“If they don’t stop killing us, we’ll go on strike”, they said. Clear as day. Argentine women have taken the bull by the horns and said “Enough” with the wave of murders, violence and kidnapping of young women for human trafficking networks. Therefore, they have taken it upon them to carry out an hour-long national strike on Wednesday, October 19. This strike, as well as the multitudinous protests named “Not One Woman Less”, that were replicated throughout the continent, is a cry of outrage that attempts to finally shake the foundation of the system and cause it to change and make something about this intolerable situation.
The chronicles we read every day are devastating. Women and girls are raped, murdered, tortured, kidnapped. The most recent cases that horrified the country were the rape and murder (“death by impalement” with a blunt object was the description given by media) of Lucía Pérez and the stabbing of three girls that were hanging out with their friends by a man that specifically targeted the women in the group. There are also vast amounts of violent husbands that hurt their wives time and time again, while the police impassively replies “try and not make him angry”, which is the mandate of centuries of patriarchy.
As feminist fighters wrote, as spokeswomen for this self-convened act of resistance, “This strike means that we’re not going to tolerate this anymore or act as if nothing happened. In every city, in every town, and in every corner we will raise our voices because #WeWantToLive! (#VivasNosQueremos)”.
They add other equally important reasons for the strike: “Because behind the increase in patriarchal violence there’s also an economic aspect, which is the lack of economic autonomy of women that leaves us unprotected when we want freedom, and also makes us vulnerable to human trafficking or “cheap mules” for drug trafficking and dealing.
“Because average unemployment is of 9.3 percent, but for women it’s 10.5 percent. Because 76% of unpaid domestic work is carried out by women. Because the caretaking tasks we take on expose us to greater work precarization. Because in precarious jobs the pay gap between women and men increases from 30 to 40%. Because 20% of the women that earn their salaries in exchange for their work carry out domestic work —later on, many become teachers and nurses, essential but discredited works. Because when we have children, it’s up to us to take care of them and so the amount of us who work drops from 54 to 39%. Because maternal leaves are short and there are almost no nurseries in workplaces —either from the state or private sector.”
Evidently, there are more than enough reasons for the women’s strike and it could even deserve much more than one hour (from 14 to 15 hs), to wake everyone that still hasn’t become conscious of the fact that, today, this movement is at the frontline of all of our struggles.
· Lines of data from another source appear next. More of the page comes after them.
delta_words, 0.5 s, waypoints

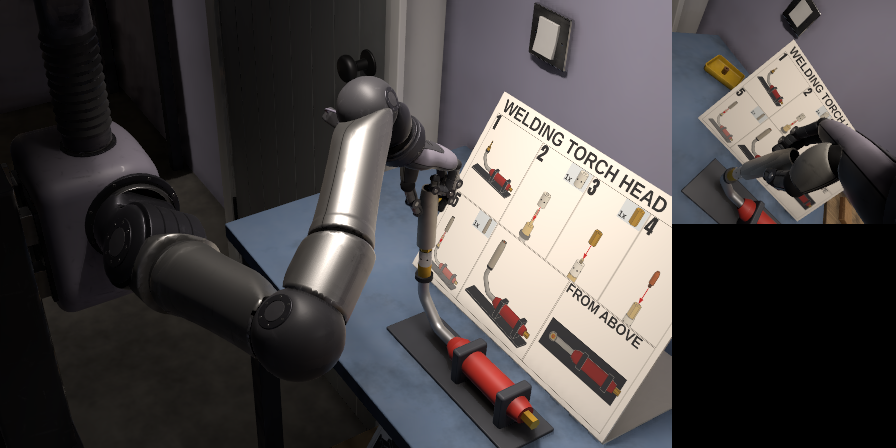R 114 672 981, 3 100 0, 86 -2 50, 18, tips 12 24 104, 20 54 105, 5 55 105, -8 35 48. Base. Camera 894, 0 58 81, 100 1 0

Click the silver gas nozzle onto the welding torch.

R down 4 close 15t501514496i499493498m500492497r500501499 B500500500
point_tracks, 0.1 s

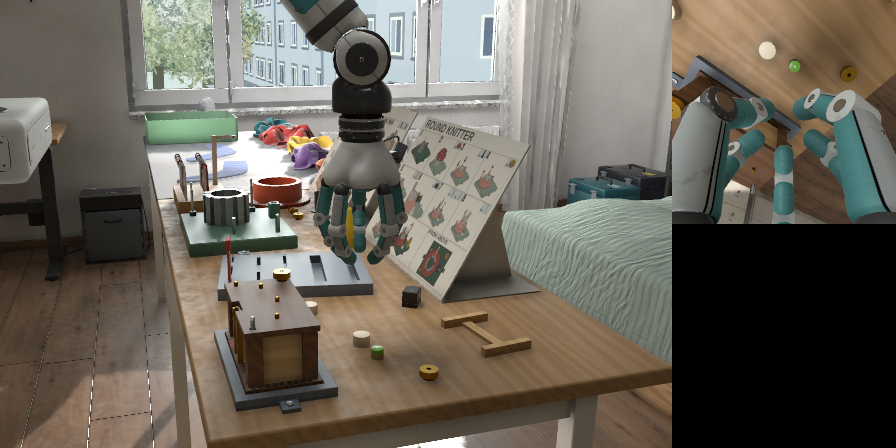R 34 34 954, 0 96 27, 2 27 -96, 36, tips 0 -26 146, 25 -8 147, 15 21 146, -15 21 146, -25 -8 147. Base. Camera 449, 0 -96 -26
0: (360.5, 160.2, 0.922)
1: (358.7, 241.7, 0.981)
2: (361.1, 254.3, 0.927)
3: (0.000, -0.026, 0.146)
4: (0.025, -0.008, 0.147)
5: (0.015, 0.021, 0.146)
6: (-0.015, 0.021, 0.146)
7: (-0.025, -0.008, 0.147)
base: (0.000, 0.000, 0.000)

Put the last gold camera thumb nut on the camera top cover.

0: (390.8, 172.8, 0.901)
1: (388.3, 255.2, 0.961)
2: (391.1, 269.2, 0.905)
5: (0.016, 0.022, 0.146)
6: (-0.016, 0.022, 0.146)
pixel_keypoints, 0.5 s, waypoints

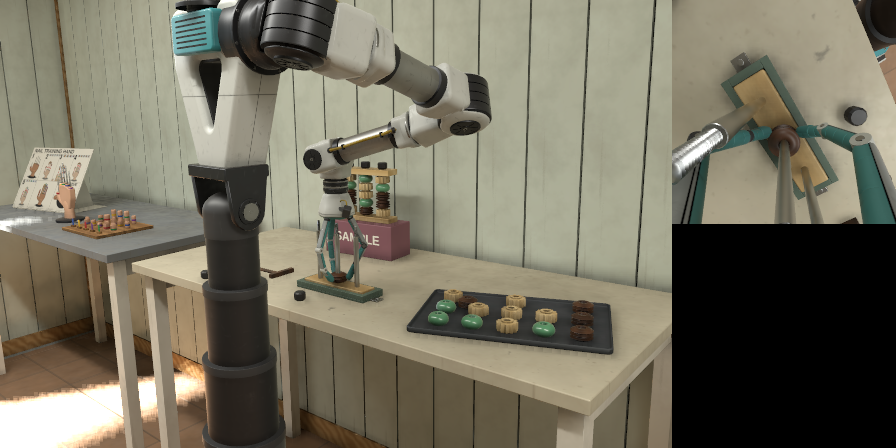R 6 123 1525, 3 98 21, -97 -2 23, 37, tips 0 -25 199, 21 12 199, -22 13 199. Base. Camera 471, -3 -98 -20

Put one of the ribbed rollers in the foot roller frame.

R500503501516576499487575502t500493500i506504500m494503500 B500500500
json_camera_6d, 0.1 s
Each and every one of them.
On the other hand, it’s important to remember that just a few days ago there was an impressive demonstration of women in the city of Rosario, during the context of the National Women’s Meeting, where over 100,000 marched with their flags and banners and the police decided to repress them with rubber bullets and tear gas [see pictures here].
These horrifying crimes against women happened only days after that huge attention call against gender-based violence. It almost looks like a vengeance of machismo, which still belies our society. A sign of that was the fact that mainstream media blatantly turned a blind eye to the event, and didn’t speak a word about it. They could learn a lesson or two if they paid attention, since they frequently publish articles loaded with patriarchal ideology or comic strips where women appear mostly as prostitutes or as crazy, hysterical people for publicly protesting against what’s wrong.
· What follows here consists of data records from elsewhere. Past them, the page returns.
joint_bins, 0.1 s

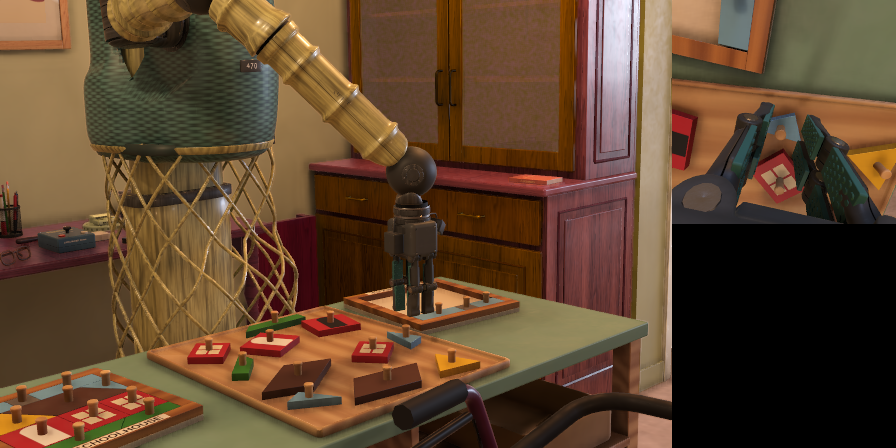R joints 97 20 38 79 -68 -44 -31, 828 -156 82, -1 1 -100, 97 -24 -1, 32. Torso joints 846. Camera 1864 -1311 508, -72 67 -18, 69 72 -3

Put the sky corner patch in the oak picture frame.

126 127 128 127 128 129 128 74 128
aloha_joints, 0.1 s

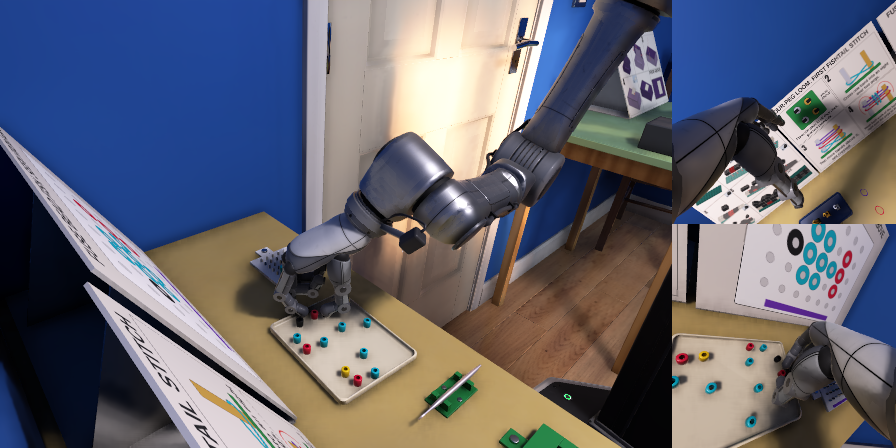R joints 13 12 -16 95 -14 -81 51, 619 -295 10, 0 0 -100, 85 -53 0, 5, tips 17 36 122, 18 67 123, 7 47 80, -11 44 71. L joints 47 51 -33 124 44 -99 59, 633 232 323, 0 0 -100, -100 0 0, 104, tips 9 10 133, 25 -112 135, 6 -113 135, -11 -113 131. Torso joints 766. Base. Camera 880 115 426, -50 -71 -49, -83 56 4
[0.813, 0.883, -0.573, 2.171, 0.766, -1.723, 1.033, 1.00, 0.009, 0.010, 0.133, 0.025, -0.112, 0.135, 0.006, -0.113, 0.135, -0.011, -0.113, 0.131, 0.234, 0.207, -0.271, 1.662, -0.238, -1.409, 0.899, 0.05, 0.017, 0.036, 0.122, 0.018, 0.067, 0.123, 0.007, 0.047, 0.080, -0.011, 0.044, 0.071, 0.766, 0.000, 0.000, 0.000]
And what happens with institutions? All of them look the other way. From the holy ecclesiastic hierarchy, still rooted in its inquisitorial past, to governments, nobody wants to hear a word about free and safe abortions, and keep tolerating the fact that poor women die every day for having unsafe clandestine abortions. Some pretend they care when they have to campaign, but then completely forget about it.
All of society has to hear this claim and support it so that it can lead to actions that effectively end this sickening violence. This problem, as many others, can never be solved by sending the police to repress those who denounce it. The police and the justice system have proven to be two of the most cruel institutions for women, due to the power they hold. They protect abusive boyfriends and husbands, accuse the victims and release rapists, pimps and pedophiles “due to lack of evidence”. This criminous offensive of patriarchy must be resisted on the streets. We must stand besides our female comrades and support them. If justice doesn’t act as it should, then we will take it upon us to publicly shame those who torture, rape and murder women so that we don’t have to shed tears over another fatal victim.
Patriarchy and machismo, lesbofobia, transfobia and every form of discrimination must also be resisted through education. We must transmit it to our children, to youth, by demonstrating our values to them and using anti-patriarchal language. Not letting any of out words make a girl or woman feel less for being one. And we must also demand this at schools, high schools and universities, and practice it at work, where sexual harassment is common and often becomes rape.
If we don’t act, if we don’t listen to this red alert that the women of our society and of all of Latin America are giving, we will become, by omission, accomplice to every attack they suffer.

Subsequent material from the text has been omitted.